Mamba-3: Inference-First Design
Mamba-3 (March 2026) targeted a different bottleneck: the cold GPU problem. During decoding, hardware waits on memory movement, not compute. You’re arithmetic-bound on paper but memory-bound in practice.
Mamba-3 introduced MIMO SSM (Multiple Input Multiple Output state space) — complex-valued state-space updates that boost arithmetic intensity without increasing memory footprint. This also unlocked parity and arithmetic reasoning that previous Mamba versions struggled with.
The numbers: same perplexity as Mamba-2 at half the state size, and 7× faster than Transformers on long-sequence tasks on H100 GPUs.


Hybrid Architectures: What’s Actually Winning in Production
Pure Mamba has one real weakness: retrieval. A fixed-size hidden state can lose specific facts buried in long documents. If you ask “what did paragraph 47 say exactly?”, a compressed state may not have retained it.
The solution the industry landed on: interleave Mamba layers with Transformer attention layers. Mamba handles cheap long-range context. Attention handles precise retrieval. You get the best of both.

Two production examples worth knowing:
- NVIDIA Nemotron 3 Super (120B params): Mamba-Transformer hybrid with a 1M token context window
- IBM Granite 4.0: Hybrid architecture explicitly motivated by reducing serving cost
These aren’t research experiments. They’re production models built by teams that ran the cost math and made a choice.
Where This Lands
Mamba isn’t replacing Transformers. It’s being absorbed into them. The sequential scan that started in control theory for autopilots has been parallelized, scaled, and hybridized until it fits inside the same training infrastructure as attention.

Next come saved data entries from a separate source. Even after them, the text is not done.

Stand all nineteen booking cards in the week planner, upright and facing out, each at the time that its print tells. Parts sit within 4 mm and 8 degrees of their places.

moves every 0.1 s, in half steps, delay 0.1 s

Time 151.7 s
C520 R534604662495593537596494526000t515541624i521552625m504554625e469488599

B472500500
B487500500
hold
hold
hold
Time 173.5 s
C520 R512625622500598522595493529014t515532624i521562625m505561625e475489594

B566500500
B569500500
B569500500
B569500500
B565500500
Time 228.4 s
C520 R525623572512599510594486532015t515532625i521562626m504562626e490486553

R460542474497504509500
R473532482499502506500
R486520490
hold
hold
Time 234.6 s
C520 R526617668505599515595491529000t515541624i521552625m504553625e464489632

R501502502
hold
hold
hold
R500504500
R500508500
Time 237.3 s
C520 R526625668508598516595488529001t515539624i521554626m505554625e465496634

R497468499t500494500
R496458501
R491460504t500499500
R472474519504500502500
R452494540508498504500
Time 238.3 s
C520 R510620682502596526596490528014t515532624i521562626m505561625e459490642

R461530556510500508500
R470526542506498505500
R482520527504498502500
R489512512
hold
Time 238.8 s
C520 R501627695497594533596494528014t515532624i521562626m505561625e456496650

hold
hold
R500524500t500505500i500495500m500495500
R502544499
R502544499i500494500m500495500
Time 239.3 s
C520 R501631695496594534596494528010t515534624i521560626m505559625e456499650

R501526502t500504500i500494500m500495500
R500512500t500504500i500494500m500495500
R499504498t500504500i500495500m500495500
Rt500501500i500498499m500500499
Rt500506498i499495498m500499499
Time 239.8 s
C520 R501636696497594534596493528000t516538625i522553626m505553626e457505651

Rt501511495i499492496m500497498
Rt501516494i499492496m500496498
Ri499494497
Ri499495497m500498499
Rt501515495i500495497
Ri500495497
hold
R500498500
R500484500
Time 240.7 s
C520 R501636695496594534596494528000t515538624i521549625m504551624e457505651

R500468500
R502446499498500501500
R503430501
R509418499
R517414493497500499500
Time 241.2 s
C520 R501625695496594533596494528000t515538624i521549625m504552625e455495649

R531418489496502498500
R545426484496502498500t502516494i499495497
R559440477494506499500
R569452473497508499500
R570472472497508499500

The decoder-only insight — that understanding and generation are the same operation — holds. The attention bottleneck at long sequences is real. And the practical answer in 2025 is hybrid: linear scaling where you can afford approximation, precise attention where you can’t.
If you’re building systems that handle long documents, long conversations, or long code files, understanding this stack isn’t academic — it’s the difference between a system that scales and one that hits a wall at 100K tokens.